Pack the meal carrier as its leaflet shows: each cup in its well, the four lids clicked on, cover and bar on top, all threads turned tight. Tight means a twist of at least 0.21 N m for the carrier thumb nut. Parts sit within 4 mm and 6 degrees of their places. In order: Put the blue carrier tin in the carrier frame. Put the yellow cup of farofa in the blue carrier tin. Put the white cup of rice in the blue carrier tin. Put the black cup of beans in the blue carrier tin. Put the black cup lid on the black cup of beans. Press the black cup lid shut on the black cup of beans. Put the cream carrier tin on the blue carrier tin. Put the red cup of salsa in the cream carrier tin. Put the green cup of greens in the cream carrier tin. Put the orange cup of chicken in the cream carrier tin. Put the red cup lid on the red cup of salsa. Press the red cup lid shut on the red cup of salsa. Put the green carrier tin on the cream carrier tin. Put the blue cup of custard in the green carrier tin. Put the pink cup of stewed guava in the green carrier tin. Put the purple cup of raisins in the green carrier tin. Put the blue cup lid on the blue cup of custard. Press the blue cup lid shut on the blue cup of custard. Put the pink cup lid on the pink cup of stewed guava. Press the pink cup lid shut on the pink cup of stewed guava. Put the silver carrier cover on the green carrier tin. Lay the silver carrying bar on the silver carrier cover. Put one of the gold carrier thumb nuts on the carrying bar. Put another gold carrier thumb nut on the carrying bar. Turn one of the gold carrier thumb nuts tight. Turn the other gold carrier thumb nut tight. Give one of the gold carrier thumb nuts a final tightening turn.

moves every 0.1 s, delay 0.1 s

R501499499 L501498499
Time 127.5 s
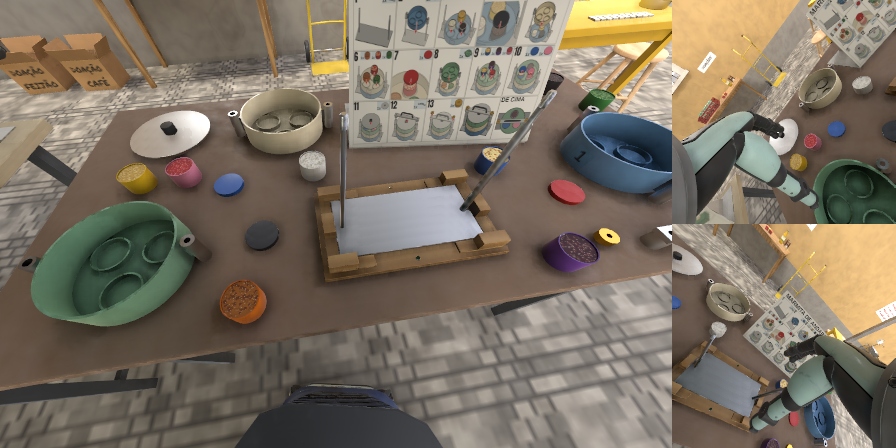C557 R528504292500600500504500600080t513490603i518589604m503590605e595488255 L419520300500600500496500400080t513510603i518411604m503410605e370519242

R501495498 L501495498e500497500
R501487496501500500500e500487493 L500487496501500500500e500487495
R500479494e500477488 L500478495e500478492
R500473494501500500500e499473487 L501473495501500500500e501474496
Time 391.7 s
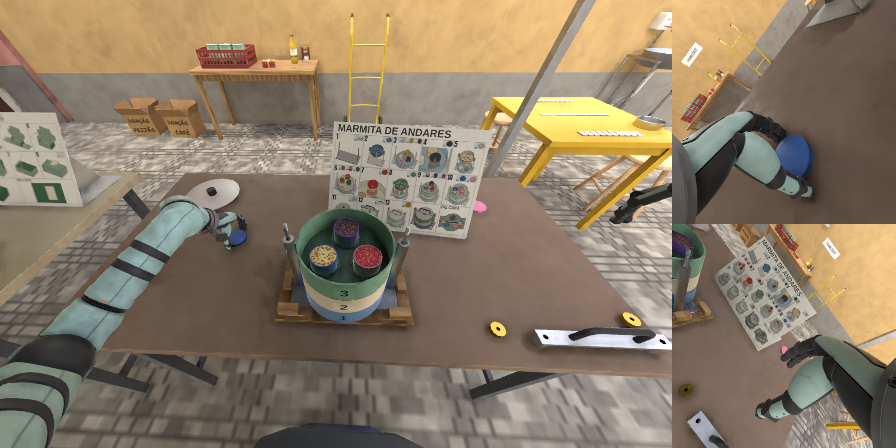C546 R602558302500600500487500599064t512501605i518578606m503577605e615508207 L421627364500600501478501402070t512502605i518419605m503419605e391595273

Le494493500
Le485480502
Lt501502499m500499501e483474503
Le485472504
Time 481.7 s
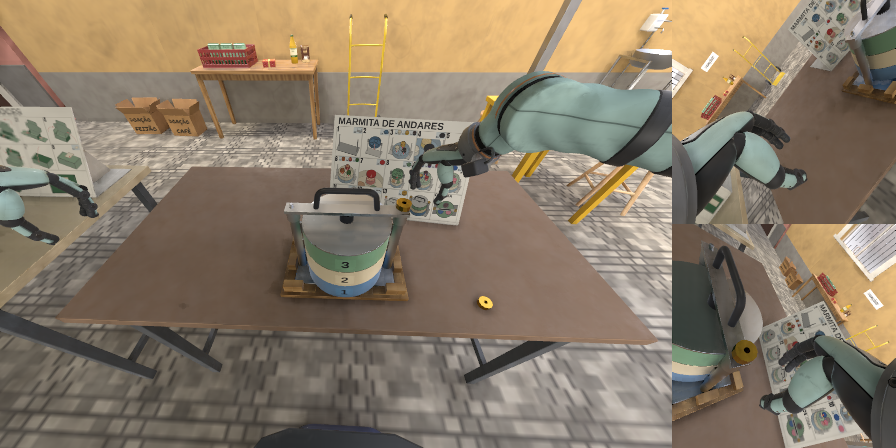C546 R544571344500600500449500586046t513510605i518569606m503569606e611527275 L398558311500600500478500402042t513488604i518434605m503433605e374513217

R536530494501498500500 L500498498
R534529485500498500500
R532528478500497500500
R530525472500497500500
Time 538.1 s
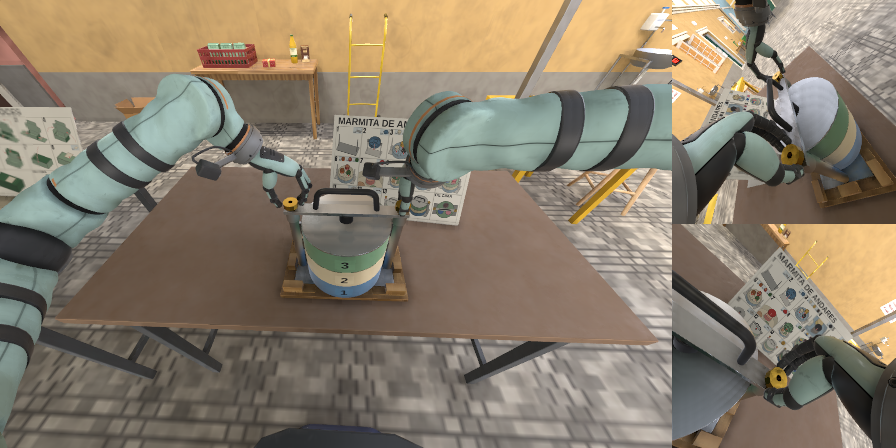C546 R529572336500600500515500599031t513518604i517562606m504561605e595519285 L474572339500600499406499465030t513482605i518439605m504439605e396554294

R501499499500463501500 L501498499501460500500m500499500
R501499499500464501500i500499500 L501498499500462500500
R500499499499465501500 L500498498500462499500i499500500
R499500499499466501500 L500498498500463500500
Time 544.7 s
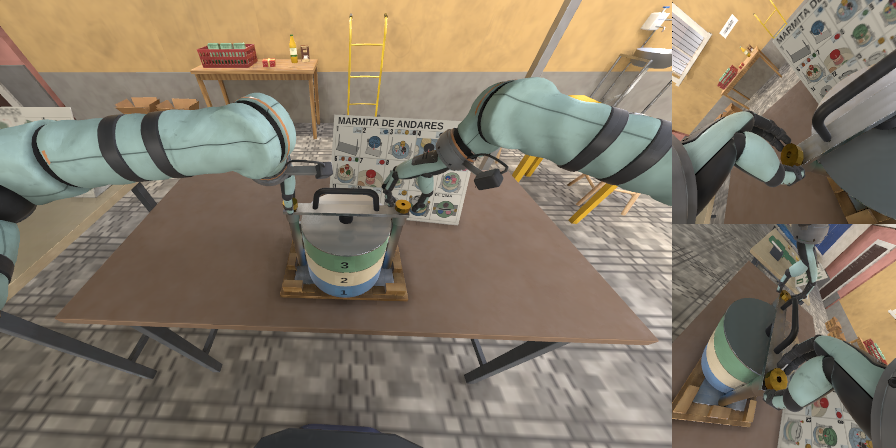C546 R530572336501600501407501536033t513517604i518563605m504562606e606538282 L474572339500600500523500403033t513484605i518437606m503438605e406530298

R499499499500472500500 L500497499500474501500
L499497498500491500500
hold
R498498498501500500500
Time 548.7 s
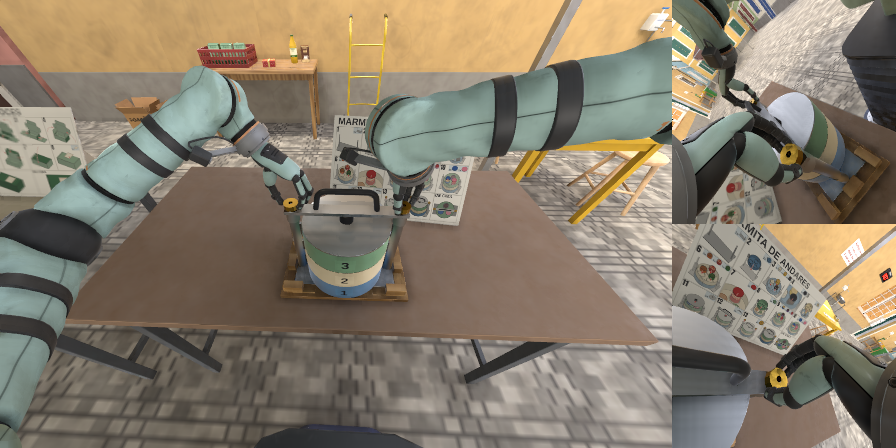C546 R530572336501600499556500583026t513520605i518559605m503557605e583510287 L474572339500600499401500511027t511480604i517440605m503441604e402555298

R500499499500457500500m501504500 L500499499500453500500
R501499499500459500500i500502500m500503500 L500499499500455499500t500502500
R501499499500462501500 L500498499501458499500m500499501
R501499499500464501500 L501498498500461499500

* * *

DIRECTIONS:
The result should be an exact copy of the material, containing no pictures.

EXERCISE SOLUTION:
Pack the meal carrier as its leaflet shows: each cup in its well, the four lids clicked on, cover and bar on top, all threads turned tight. Tight means a twist of at least 0.21 N m for the carrier thumb nut. Parts sit within 4 mm and 6 degrees of their places. In order: Put the blue carrier tin in the carrier frame. Put the yellow cup of farofa in the blue carrier tin. Put the white cup of rice in the blue carrier tin. Put the black cup of beans in the blue carrier tin. Put the black cup lid on the black cup of beans. Press the black cup lid shut on the black cup of beans. Put the cream carrier tin on the blue carrier tin. Put the red cup of salsa in the cream carrier tin. Put the green cup of greens in the cream carrier tin. Put the orange cup of chicken in the cream carrier tin. Put the red cup lid on the red cup of salsa. Press the red cup lid shut on the red cup of salsa. Put the green carrier tin on the cream carrier tin. Put the blue cup of custard in the green carrier tin. Put the pink cup of stewed guava in the green carrier tin. Put the purple cup of raisins in the green carrier tin. Put the blue cup lid on the blue cup of custard. Press the blue cup lid shut on the blue cup of custard. Put the pink cup lid on the pink cup of stewed guava. Press the pink cup lid shut on the pink cup of stewed guava. Put the silver carrier cover on the green carrier tin. Lay the silver carrying bar on the silver carrier cover. Put one of the gold carrier thumb nuts on the carrying bar. Put another gold carrier thumb nut on the carrying bar. Turn one of the gold carrier thumb nuts tight. Turn the other gold carrier thumb nut tight. Give one of the gold carrier thumb nuts a final tightening turn.

moves every 0.1 s, delay 0.1 s

R501499499 L501498499
Time 127.5 s
C557 R528504292500600500504500600080t513490603i518589604m503590605e595488255 L419520300500600500496500400080t513510603i518411604m503410605e370519242

R501495498 L501495498e500497500
R501487496501500500500e500487493 L500487496501500500500e500487495
R500479494e500477488 L500478495e500478492
R500473494501500500500e499473487 L501473495501500500500e501474496
Time 391.7 s
C546 R602558302500600500487500599064t512501605i518578606m503577605e615508207 L421627364500600501478501402070t512502605i518419605m503419605e391595273

Le494493500
Le485480502
Lt501502499m500499501e483474503
Le485472504
Time 481.7 s
C546 R544571344500600500449500586046t513510605i518569606m503569606e611527275 L398558311500600500478500402042t513488604i518434605m503433605e374513217

R536530494501498500500 L500498498
R534529485500498500500
R532528478500497500500
R530525472500497500500
Time 538.1 s
C546 R529572336500600500515500599031t513518604i517562606m504561605e595519285 L474572339500600499406499465030t513482605i518439605m504439605e396554294

R501499499500463501500 L501498499501460500500m500499500
R501499499500464501500i500499500 L501498499500462500500
R500499499499465501500 L500498498500462499500i499500500
R499500499499466501500 L500498498500463500500
Time 544.7 s
C546 R530572336501600501407501536033t513517604i518563605m504562606e606538282 L474572339500600500523500403033t513484605i518437606m503438605e406530298

R499499499500472500500 L500497499500474501500
L499497498500491500500
hold
R498498498501500500500
Time 548.7 s
C546 R530572336501600499556500583026t513520605i518559605m503557605e583510287 L474572339500600499401500511027t511480604i517440605m503441604e402555298

R500499499500457500500m501504500 L500499499500453500500
R501499499500459500500i500502500m500503500 L500499499500455499500t500502500
R501499499500462501500 L500498499501458499500m500499501
R501499499500464501500 L501498498500461499500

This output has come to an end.